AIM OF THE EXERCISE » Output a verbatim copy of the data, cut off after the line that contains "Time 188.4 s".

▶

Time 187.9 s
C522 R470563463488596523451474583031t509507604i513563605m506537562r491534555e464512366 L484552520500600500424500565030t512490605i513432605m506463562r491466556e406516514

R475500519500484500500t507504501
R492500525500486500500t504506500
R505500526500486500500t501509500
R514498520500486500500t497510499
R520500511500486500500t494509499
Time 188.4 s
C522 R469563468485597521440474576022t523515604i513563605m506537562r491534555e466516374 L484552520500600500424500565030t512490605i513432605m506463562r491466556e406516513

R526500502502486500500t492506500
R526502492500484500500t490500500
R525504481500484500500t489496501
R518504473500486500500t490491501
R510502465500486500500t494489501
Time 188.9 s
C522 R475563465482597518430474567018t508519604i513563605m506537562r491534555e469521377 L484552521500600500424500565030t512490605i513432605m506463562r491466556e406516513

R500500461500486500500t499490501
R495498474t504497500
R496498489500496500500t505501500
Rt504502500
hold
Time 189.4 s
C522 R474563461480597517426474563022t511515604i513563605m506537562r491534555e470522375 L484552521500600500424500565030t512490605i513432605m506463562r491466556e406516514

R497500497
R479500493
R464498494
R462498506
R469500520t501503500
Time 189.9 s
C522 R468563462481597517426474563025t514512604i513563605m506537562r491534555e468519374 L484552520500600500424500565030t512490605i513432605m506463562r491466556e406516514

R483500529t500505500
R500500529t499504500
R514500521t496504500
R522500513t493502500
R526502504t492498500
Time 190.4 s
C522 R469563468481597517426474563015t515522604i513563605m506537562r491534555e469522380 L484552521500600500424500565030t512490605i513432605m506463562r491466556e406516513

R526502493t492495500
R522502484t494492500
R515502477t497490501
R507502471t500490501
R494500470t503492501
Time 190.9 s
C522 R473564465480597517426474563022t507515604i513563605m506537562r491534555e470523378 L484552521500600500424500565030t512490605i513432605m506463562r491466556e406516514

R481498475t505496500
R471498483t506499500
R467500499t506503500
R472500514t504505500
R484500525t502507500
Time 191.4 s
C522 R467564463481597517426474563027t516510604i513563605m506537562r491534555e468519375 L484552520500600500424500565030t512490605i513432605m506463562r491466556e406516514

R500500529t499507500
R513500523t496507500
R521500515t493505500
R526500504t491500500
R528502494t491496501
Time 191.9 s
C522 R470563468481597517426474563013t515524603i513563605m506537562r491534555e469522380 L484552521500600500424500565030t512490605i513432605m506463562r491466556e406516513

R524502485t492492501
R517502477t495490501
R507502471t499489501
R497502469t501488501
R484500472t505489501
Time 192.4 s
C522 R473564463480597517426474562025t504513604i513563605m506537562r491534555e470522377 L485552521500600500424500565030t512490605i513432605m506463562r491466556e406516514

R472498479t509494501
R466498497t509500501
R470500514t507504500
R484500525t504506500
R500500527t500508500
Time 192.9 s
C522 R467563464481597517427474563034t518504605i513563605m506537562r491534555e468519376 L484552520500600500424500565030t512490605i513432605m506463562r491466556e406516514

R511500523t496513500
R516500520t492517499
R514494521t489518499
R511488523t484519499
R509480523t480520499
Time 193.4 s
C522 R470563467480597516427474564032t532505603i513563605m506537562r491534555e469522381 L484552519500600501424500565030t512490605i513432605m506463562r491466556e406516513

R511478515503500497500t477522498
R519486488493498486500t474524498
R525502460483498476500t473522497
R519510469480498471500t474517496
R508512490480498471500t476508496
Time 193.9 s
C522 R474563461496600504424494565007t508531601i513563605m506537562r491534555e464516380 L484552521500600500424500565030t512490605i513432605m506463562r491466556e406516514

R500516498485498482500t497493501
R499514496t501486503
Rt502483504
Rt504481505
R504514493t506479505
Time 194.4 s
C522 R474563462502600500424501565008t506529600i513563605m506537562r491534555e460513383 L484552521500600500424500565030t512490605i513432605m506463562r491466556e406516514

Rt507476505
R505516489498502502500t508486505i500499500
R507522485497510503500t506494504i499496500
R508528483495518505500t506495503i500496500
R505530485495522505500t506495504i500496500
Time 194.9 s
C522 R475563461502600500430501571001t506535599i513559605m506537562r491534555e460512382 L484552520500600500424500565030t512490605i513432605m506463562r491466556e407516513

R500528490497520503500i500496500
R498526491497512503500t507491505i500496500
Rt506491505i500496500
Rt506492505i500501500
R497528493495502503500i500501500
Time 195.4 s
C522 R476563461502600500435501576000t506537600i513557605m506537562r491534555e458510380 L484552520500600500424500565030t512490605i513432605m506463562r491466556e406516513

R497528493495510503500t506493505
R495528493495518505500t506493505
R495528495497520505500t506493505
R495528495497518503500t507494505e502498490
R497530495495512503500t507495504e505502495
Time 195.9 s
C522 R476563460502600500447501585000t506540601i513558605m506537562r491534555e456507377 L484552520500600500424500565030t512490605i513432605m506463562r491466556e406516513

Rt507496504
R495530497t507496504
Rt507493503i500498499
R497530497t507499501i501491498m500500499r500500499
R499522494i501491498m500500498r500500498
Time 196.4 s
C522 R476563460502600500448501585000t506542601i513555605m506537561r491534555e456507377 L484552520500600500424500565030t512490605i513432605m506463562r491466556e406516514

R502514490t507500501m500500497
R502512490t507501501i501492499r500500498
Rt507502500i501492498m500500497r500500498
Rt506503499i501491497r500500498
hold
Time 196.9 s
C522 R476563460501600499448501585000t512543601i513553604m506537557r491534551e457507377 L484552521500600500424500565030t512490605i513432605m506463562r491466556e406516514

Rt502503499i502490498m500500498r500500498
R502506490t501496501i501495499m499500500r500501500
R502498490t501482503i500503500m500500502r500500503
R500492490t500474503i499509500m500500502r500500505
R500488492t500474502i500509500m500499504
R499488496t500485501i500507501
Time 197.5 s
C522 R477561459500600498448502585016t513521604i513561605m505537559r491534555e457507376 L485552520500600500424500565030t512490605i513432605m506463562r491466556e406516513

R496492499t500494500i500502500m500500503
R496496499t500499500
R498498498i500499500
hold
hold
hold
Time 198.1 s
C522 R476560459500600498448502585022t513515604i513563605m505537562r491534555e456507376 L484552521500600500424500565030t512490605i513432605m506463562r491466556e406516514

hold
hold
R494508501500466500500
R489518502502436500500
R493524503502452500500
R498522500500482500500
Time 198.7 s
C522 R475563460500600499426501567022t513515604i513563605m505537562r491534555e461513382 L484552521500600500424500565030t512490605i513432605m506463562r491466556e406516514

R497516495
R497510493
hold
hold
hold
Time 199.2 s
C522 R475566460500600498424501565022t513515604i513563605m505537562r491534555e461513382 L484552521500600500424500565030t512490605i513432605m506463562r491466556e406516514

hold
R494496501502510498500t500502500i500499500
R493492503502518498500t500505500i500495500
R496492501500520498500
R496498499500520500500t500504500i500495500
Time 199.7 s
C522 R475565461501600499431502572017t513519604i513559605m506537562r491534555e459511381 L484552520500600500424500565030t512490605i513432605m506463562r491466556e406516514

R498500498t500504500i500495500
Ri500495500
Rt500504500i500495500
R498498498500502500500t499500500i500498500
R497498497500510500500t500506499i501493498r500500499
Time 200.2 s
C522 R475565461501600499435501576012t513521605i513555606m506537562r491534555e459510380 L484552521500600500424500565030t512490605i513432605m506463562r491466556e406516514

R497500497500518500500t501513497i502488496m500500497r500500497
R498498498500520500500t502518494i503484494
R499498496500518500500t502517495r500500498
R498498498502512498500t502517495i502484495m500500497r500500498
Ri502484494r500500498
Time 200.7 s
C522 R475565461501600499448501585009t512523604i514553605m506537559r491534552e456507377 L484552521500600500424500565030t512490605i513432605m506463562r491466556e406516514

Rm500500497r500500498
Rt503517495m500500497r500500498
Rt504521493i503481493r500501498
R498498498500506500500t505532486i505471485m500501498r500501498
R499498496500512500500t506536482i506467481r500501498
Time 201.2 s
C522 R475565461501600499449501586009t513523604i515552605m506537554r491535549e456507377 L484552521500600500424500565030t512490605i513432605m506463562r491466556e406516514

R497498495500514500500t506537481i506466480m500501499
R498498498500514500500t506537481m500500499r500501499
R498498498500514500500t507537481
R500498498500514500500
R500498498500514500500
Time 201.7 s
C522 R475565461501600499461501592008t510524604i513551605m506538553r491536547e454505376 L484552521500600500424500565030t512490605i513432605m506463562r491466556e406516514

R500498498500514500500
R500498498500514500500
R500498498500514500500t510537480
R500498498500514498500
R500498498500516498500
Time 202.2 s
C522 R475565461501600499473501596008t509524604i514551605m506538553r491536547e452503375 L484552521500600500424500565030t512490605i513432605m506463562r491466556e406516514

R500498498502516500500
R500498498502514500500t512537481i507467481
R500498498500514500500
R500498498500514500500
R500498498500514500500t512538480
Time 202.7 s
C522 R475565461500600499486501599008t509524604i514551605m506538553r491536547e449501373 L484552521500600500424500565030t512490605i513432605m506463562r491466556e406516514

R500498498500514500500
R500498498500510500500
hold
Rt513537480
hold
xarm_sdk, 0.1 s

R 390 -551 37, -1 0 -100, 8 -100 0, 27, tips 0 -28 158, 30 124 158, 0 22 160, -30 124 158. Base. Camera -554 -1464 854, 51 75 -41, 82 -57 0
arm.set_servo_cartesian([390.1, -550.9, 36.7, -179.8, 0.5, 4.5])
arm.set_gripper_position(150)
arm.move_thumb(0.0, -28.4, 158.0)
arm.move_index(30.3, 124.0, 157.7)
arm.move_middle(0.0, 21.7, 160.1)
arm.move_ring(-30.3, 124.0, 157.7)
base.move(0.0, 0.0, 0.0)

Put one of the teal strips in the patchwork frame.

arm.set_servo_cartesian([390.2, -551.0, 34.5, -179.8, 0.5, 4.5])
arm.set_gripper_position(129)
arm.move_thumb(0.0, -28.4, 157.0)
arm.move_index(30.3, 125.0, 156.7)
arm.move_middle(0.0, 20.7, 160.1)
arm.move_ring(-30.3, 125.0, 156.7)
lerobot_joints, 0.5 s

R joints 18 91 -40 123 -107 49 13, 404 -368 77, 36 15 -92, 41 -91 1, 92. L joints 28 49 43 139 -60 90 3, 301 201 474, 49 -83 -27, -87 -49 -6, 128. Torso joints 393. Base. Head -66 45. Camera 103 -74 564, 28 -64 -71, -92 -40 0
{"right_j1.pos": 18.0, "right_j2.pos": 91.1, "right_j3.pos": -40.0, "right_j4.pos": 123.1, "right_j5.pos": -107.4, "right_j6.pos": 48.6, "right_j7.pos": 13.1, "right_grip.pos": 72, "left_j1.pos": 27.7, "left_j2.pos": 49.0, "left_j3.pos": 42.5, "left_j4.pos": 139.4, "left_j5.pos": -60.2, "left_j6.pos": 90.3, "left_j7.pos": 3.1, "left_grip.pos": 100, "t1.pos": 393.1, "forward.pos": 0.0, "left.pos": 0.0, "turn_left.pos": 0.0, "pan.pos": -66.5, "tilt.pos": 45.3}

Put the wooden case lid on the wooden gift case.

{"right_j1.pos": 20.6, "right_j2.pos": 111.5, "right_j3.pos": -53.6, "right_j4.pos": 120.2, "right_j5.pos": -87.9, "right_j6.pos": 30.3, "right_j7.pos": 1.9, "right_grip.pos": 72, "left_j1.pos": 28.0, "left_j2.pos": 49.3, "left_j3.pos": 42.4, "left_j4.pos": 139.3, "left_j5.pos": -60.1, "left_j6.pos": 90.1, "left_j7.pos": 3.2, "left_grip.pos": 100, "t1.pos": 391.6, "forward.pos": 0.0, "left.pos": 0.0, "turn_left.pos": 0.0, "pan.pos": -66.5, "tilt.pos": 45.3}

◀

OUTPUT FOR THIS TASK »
Time 187.9 s
C522 R470563463488596523451474583031t509507604i513563605m506537562r491534555e464512366 L484552520500600500424500565030t512490605i513432605m506463562r491466556e406516514

R475500519500484500500t507504501
R492500525500486500500t504506500
R505500526500486500500t501509500
R514498520500486500500t497510499
R520500511500486500500t494509499
Time 188.4 s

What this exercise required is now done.